Device engineers are interested in the management of information through electronic device state representations. Transistors regulate the voltage and current states in electrical circuits and the current flow in these transistors needs to be designed and understood well. Current flow implies that the electronic systems have a finite extent and they are open with finite contact regions which inject and extract carriers. The systems are open. However most quantum mechanical calculations are performed for closed systems. Students need to understand the critical difference betweeen open and closed systems.

Current flow under finite biases implies that the central device region is out-of-equilibrium and cannot be treated with traditional quasi-equilibrium or even equilibrium methods at the nanometer scale. Relaxation or carriers is critical in contact regions and students need to understand the critical difference between equilibrium and non-equilibrium systems.

At the nanometer scale the concepts of device and material meet and a new device is a new material and vice versa. While atomistic device representations are novel to device physicists, the semiconductor materials modeling community usually treats infinitely periodic structures. The importance of the appropriate basis set representation which needs to be selected to cover the important physics of semiconductor devices will become evident.

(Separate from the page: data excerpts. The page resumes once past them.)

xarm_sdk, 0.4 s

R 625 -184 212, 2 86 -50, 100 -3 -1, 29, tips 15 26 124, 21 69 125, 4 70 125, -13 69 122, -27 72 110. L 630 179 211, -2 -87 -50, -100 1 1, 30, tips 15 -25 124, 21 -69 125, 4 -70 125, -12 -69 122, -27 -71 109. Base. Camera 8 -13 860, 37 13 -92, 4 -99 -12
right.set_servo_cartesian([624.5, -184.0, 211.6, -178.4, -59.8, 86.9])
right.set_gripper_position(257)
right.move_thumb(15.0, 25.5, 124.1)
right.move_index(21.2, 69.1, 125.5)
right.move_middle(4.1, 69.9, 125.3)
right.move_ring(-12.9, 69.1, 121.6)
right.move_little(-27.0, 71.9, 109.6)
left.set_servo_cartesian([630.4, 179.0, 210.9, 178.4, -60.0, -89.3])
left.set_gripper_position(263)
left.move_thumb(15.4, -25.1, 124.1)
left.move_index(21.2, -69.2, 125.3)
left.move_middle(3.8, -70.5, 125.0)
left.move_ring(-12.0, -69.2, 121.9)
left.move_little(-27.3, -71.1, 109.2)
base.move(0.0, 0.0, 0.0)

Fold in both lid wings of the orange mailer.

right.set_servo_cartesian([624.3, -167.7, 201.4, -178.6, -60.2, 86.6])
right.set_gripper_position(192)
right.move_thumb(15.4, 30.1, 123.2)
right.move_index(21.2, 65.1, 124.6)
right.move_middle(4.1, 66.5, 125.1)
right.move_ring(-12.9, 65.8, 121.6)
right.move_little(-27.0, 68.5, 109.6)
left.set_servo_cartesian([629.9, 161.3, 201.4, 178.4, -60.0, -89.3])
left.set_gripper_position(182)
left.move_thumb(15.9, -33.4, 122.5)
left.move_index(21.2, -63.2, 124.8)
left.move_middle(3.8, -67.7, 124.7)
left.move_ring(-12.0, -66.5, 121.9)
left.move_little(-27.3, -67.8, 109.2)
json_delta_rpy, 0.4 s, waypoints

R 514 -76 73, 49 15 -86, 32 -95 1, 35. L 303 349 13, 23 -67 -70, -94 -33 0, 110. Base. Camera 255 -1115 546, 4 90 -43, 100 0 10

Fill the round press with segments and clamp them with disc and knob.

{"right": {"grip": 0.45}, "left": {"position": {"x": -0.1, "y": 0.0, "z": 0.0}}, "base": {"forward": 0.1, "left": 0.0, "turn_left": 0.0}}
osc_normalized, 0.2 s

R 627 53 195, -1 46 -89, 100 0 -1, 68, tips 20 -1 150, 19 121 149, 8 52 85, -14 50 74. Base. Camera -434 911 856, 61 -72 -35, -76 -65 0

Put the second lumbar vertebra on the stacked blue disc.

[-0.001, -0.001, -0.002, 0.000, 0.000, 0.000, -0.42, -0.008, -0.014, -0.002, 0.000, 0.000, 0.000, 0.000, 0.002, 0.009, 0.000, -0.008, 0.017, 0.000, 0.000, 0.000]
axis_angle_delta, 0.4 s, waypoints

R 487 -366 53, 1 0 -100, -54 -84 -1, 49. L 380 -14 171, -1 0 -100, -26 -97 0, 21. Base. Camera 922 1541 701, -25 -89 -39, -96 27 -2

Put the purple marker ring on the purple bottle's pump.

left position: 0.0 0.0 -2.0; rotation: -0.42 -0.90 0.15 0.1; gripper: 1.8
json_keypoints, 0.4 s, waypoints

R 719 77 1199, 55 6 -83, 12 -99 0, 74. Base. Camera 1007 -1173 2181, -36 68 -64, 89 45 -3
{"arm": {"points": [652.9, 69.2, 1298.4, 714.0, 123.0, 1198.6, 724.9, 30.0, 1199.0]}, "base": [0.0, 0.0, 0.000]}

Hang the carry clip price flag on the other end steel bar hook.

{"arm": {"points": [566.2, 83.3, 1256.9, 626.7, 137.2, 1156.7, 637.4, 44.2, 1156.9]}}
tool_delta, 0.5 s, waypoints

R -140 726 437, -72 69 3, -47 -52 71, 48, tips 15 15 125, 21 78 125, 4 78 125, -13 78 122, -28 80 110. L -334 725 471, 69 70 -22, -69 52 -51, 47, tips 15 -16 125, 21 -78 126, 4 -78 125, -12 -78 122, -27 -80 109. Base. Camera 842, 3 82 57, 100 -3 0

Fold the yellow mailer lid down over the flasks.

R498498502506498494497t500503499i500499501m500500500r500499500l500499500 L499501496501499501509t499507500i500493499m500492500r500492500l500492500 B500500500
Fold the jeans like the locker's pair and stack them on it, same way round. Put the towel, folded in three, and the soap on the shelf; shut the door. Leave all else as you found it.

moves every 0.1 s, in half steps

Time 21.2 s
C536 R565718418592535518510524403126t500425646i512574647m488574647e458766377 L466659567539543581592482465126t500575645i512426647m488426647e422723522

The lectures do not focus on the underlying theories, but focus on the application of the theories using the nanoelectronic modeling tools NEMO 1- D, NEMO 3-D, and OMEN to realistically extended devices. Basic device operations and advanced simulations will be explored through interactive online simulations on using the tools 1) Piece-wise Constant Potential Barrier Tool (pcpbt), 2) Periodic Potential Lab, and 3) Resonant Tunneling Diode Lab with NEGF (RTDnegf).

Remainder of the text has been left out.